Interesting, this is like the dog learning calculus thing. We may create an AI that could perceive things that we aren't able to, or perceive things differently, because we're "limited" in a way that the AI isn't. We wouldn't be able to even tell this is going on, because we don't have the mental model in place to account for it to understand it. We'd be the dog.
no, it implies there is a signal in the dataset that could be something other than clinical. This means that until they can pinpoint the cause, or the thing the AI is detecting, all the other things it predicts are suspect.
ie if the AI thinks the subject is west african, then it might be more inclined to diagnose something related to sickle cell.
Or north western european woman in her mid 60s vs a japanese woman might get widly different bone density readings for the same level of "blob" (most medical imaging is divining the meaning of blobs and smears )
My first thought here is to relate this to the problem of early colour film, which was largely tested and validated with only light skin tones in mind. Once it was put out into the wild, folks with darker skin tones found the product to be total crap. Why? Because there was a glaring OOD (Out of Distribution) problem during testing.

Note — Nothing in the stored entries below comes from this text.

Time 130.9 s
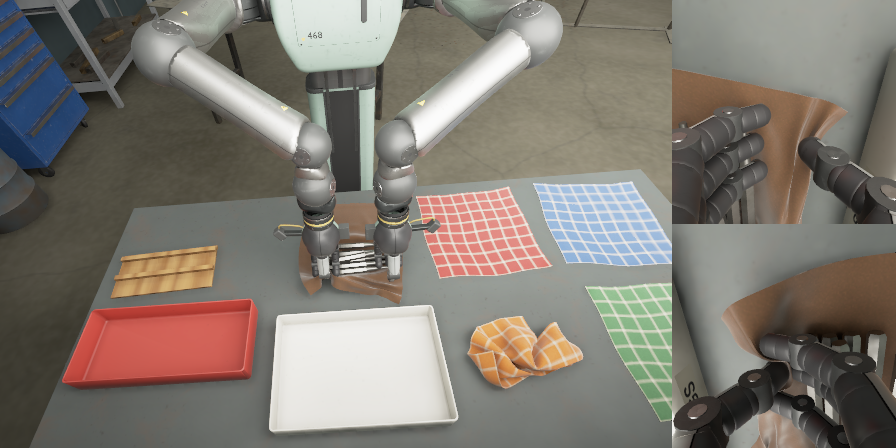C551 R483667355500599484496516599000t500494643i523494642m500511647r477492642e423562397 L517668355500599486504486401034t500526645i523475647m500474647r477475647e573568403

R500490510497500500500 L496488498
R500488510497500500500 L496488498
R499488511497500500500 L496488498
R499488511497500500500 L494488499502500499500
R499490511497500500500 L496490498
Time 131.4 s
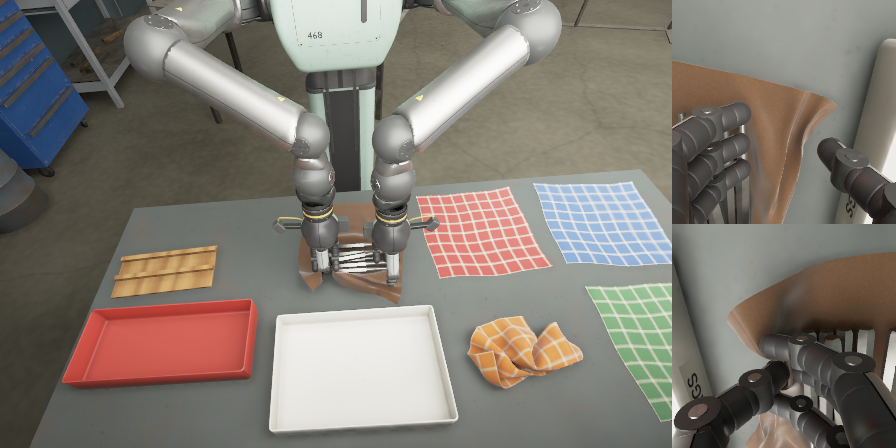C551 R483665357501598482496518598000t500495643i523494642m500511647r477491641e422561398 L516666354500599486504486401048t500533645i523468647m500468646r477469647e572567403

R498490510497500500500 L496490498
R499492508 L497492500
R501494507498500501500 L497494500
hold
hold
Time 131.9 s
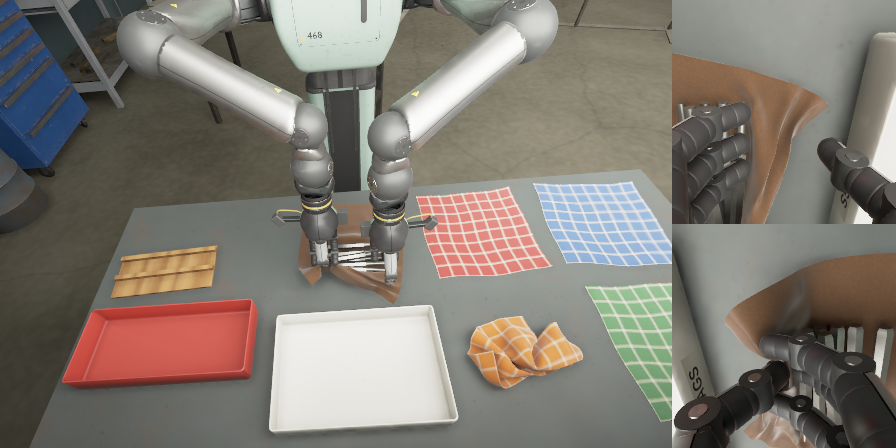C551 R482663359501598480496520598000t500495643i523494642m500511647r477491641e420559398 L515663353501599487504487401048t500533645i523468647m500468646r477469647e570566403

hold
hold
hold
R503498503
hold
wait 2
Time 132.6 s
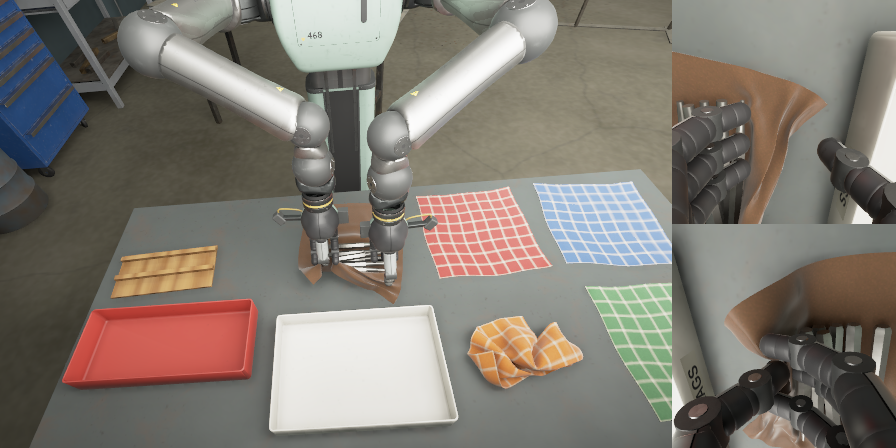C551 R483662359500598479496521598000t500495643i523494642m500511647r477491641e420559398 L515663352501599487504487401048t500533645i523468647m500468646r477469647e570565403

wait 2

Similarly, if the train/test sets used here - for X-ray based diagnostics - using Machine Learning relies only on specific races, then the performance might be worse for other races, given that there's a new discriminatory variable in play.

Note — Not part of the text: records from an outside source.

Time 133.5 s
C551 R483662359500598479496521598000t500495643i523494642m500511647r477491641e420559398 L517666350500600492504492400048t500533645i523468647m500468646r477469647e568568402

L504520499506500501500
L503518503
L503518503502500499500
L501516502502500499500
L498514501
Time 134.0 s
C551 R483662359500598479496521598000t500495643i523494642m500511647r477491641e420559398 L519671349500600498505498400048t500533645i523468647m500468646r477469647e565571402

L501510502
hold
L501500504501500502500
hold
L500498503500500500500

The obvious solution here is to reduce bias by ensuring race is part of the dataset used for training and testing. Which, due to PII laws in play, may actually be quite challenging! Fascinating tradeoff imo.
I don't get it either. It's accurate. It would be a problem if it got it wrong, which could, for example, underweight quantitative genetic data and adversely influence differential diagnosis.
AI is driven by the training sets, but the goal is to find the underling issues.
Suppose AI #1 got a higher score on the training data and AI #2 had a more accurate diagnosis. Obviously you want #2 but if there is bias in the training data based on race and the AI has access to race then eventually you overfit into #1.
ML models are great tools, but they're way too much of a black box. What you have here is a model that's predicting something you think it shouldn't have been possible to predict, and you can't simply ask it where that prediction comes from. Absent an explanation for how the model is doing this, you have to consider the possibility that whatever is poisoning that prediction will also poison others.
yep, the case for "enormous risk" hasn't been well articulated. It's been repeated a lot, but of all the problems in medical care, this isn't one of the larger ones.
What if it turns out that humans have identifiable biological differences among genetic sub-groups, ethnicities, etc? It would be anarchy in the social sciences.